Lost in the United States: From Teenage Migrants to Trafficking Victims

The Takeaway

Here’s what you’ll find on today’s show:

— In Marion, Ohio, a city of about 35,000 people an hour north of Columbus, eight migrant teenagers from Guatemala found themselves trapped in a trafficking ring in 2014. A particularly alarming piece of the story, says Deirdre Shessgreen, is that the teenagers had actually been approved by the Office of Refugee Resettlement, a division of Health and Human Services which resettles unaccompanied migrant children.

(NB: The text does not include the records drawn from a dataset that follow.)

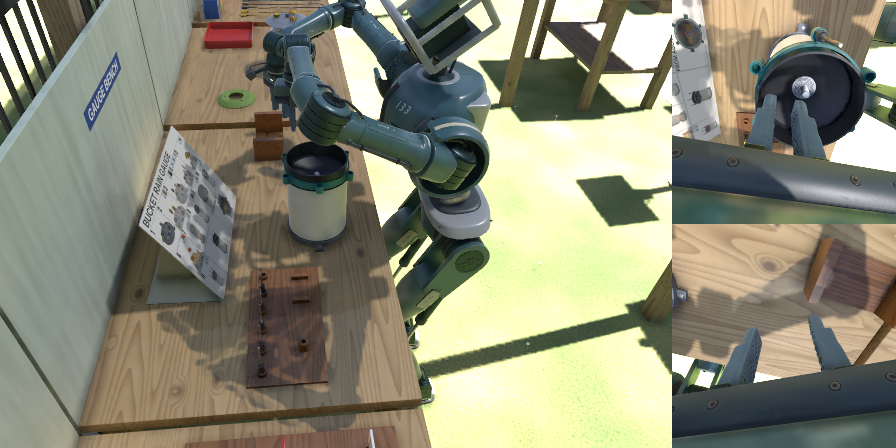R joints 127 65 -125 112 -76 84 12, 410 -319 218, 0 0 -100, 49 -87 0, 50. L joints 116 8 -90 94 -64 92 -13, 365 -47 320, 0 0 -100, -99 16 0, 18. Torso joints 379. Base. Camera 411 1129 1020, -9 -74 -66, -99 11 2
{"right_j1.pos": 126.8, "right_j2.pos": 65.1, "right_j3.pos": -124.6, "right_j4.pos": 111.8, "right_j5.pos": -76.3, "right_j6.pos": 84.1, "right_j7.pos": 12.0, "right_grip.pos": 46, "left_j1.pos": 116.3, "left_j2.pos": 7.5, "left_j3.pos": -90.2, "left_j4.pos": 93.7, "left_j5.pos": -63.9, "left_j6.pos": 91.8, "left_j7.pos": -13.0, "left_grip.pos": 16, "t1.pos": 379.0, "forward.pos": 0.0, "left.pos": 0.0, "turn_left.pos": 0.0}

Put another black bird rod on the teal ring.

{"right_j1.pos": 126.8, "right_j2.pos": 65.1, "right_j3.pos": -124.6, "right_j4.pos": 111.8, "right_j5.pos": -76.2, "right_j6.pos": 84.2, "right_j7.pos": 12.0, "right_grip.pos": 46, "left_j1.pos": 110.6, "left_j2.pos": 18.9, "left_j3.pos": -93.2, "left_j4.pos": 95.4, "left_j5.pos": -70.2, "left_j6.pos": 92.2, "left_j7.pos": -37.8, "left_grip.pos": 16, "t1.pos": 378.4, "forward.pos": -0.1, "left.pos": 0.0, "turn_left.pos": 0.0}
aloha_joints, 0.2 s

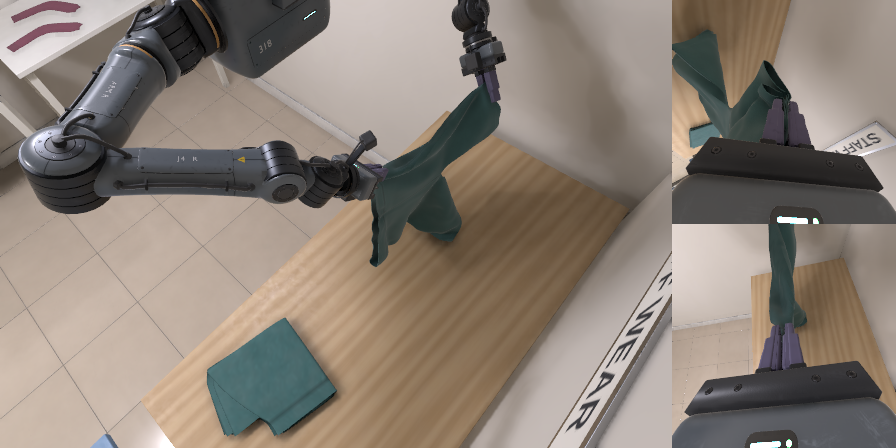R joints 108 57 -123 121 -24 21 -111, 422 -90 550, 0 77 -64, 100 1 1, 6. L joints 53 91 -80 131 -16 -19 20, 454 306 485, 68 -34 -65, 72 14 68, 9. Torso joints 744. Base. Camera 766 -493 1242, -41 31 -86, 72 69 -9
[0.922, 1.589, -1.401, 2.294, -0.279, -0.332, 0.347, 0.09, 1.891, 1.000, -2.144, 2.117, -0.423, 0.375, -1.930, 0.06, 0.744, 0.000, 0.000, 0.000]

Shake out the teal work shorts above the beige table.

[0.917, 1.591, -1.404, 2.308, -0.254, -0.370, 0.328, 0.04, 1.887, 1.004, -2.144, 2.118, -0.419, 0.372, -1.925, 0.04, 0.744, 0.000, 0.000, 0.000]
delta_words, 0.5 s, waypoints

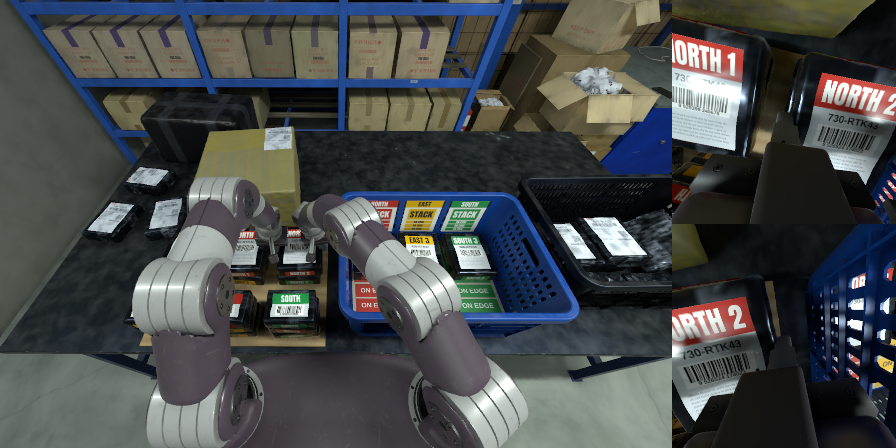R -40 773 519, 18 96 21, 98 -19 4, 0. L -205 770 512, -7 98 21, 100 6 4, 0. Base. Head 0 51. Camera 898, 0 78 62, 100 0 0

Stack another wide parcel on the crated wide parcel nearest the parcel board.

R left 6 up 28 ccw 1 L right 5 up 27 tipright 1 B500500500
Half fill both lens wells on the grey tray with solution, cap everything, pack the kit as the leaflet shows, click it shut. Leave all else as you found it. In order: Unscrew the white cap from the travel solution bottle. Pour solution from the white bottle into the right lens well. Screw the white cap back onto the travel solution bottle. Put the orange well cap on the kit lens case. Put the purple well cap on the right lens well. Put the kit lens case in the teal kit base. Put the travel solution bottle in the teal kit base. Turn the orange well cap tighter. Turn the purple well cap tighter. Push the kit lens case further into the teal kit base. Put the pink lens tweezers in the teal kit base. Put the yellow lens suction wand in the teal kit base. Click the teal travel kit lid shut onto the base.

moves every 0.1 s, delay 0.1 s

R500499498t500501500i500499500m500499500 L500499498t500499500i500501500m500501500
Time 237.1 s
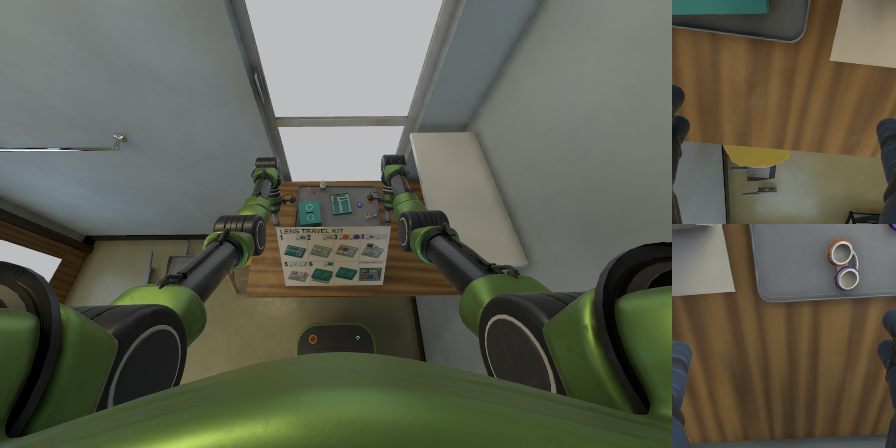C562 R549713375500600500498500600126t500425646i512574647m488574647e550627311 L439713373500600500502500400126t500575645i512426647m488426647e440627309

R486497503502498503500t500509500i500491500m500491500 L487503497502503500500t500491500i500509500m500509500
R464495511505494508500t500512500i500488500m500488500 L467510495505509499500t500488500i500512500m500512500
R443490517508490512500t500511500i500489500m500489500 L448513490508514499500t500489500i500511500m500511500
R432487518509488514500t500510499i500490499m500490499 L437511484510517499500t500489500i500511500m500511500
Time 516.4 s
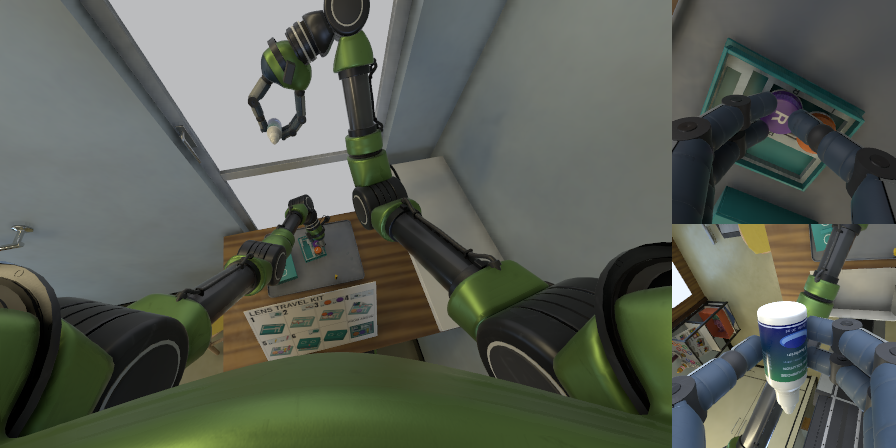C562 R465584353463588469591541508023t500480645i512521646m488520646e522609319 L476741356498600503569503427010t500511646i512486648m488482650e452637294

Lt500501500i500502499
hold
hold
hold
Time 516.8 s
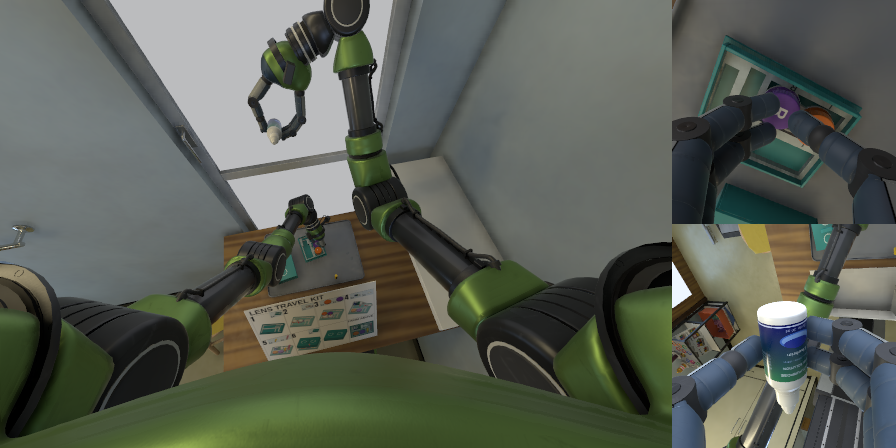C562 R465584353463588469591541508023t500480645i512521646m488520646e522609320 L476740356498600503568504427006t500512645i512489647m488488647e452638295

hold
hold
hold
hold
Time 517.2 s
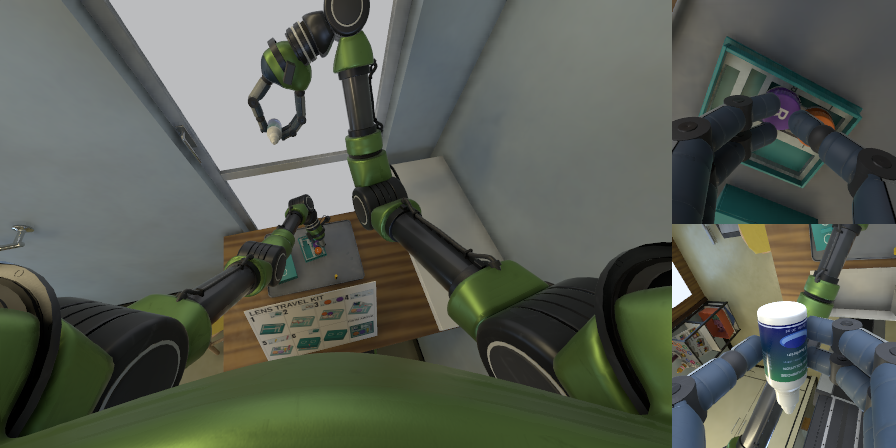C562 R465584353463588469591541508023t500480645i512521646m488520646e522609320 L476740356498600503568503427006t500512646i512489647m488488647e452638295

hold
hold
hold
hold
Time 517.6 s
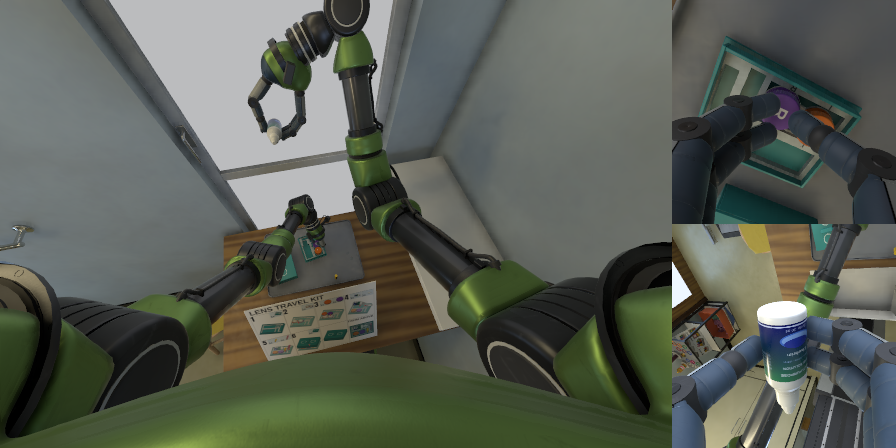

— Malaysia has convicted the first person under a new law outlawing ‘fake news.’ Under Malaysia’s Anti-Fake News Act, it is a crime to create or share fake news, and it carries a sentence of up to 10 years in jail. Salah Salem Saleh Sulaiman pleaded guilty to maliciously publishing fake news for posting a misleading Youtube video, and, not able to pay the court fine, he was sentenced to one month in prison. Enforcement of the bill comes at a politically contentious time in the country. Malaysia’s federal elections take place next week while Prime Minster Najib Raza is under intense scrutiny for his possible link to an international embezzlement scheme. Opponents worry the government will use the new law to further censor the prime minister’s critics.

— ClemantineWamariya was a six-year-old girl living in Rwanda when her world was suddenly upended. Neighbors began to disappear and her parents grew increasingly frantic. She and her fifteen-year-old sister were sent to stay with their grandparents in the country, until the day their grandmother told them to run. The sisters ran out the back door and kept running, escaping a genocide that killed hundreds of thousands of people.